Stephen Hopkins may be the most colorful character in the Abbot family tree. Not many people live through a hurricane in a dangerously leaking sailboat, shipwreck on a deserted island and live off the land for nine months, get sentenced to death for encouraging mutiny amongst the shipwrecked survivors, get their persona written into a Shakespearean play, witness the famine at Jamestown Colony in Virginia, meet Pocahontas and likely witness her marriage to John Rolfe, sail on the Mayflower voyage, help incite the rebellion which sparked the Mayflower Compact, become a trusted Pilgrim ambassador to the great Indian chief Massasoit, and lodge the famous Indians Samoset and Squanto in their own home.

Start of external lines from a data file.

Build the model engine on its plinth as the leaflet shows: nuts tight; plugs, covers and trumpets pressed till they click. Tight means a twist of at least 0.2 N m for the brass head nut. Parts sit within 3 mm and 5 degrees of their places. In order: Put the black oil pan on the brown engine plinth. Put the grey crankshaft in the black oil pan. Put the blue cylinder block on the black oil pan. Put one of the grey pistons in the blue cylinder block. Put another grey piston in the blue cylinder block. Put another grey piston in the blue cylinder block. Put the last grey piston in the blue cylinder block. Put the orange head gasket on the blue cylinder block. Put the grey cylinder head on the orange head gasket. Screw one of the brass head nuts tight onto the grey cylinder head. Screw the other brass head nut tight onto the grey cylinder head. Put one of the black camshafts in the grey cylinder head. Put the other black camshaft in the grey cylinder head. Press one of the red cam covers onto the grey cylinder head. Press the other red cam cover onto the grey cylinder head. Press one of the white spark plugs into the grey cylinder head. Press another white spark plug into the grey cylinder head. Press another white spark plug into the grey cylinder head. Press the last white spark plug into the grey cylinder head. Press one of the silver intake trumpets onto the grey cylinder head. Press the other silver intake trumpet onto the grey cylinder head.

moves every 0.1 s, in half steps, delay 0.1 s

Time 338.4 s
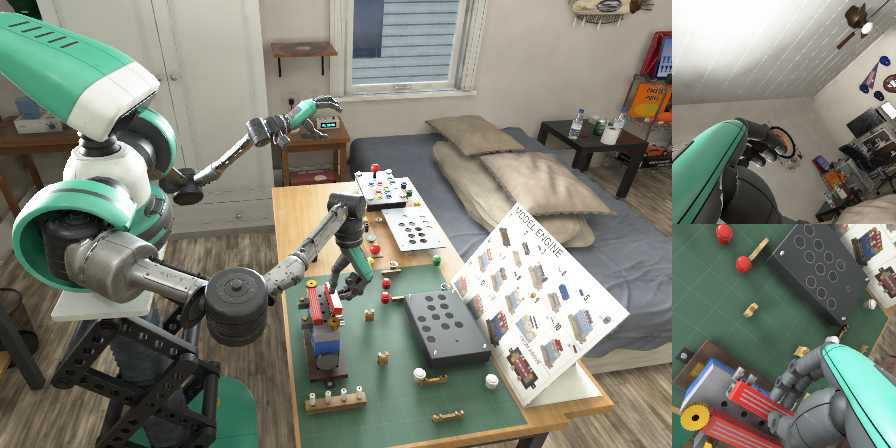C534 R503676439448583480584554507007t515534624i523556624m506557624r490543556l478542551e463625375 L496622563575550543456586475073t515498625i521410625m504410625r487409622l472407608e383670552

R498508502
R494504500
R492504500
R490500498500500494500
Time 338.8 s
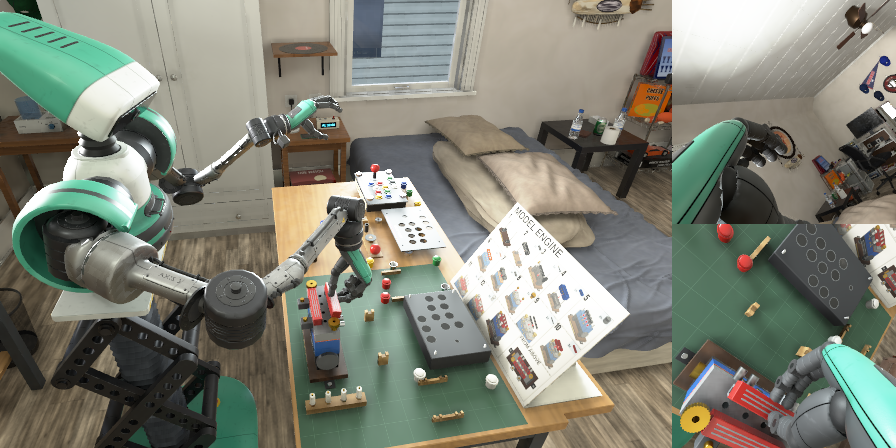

Stephen Hopkins did all of this – and by all accounts, he was just an ordinary Englishman trying to make his way in the world with his wife and family.
Stephen was born to a modest family in Upper Clatford, England, a town a short ways north of Winchester and the great cathedral built there in 1079. He was baptized at All Saints church in 1581. His parents, John and Elizabeth Williams, came from farming families that had been in the area for at least two generations. When Stephen was five or six the family moved to Winchester. Records show that John Hopkins was assessed a “lay tax”: Queen Elizabeth was in power, and the tax supported her fledgling navy which would soon defeat the mighty Spanish Armada.
John died, probably unexpectedly, in 1593, leaving his wife and four children with only modest resources. It is possible, if not likely, that twelve-year-old Stephen was sent to live with a relative – William and his wife Constance (Marline) Hopkins. Little is known of his teenage years, but when he next shows up in the historical record he has moved to the nearby town of Hursley and is married to a Mary (Machell?). They named their first daughter Elizabeth (probably after Stephen’s mother) and gave their second daughter the distinctive name Constance (lending support to the theory that Constance Hopkins was indeed Stephen’s adoptive mother). This second daughter is Grace Abbot’s 8th-great grandmother. She was baptized on May 11, 1606 at All Saints Church in Hursley.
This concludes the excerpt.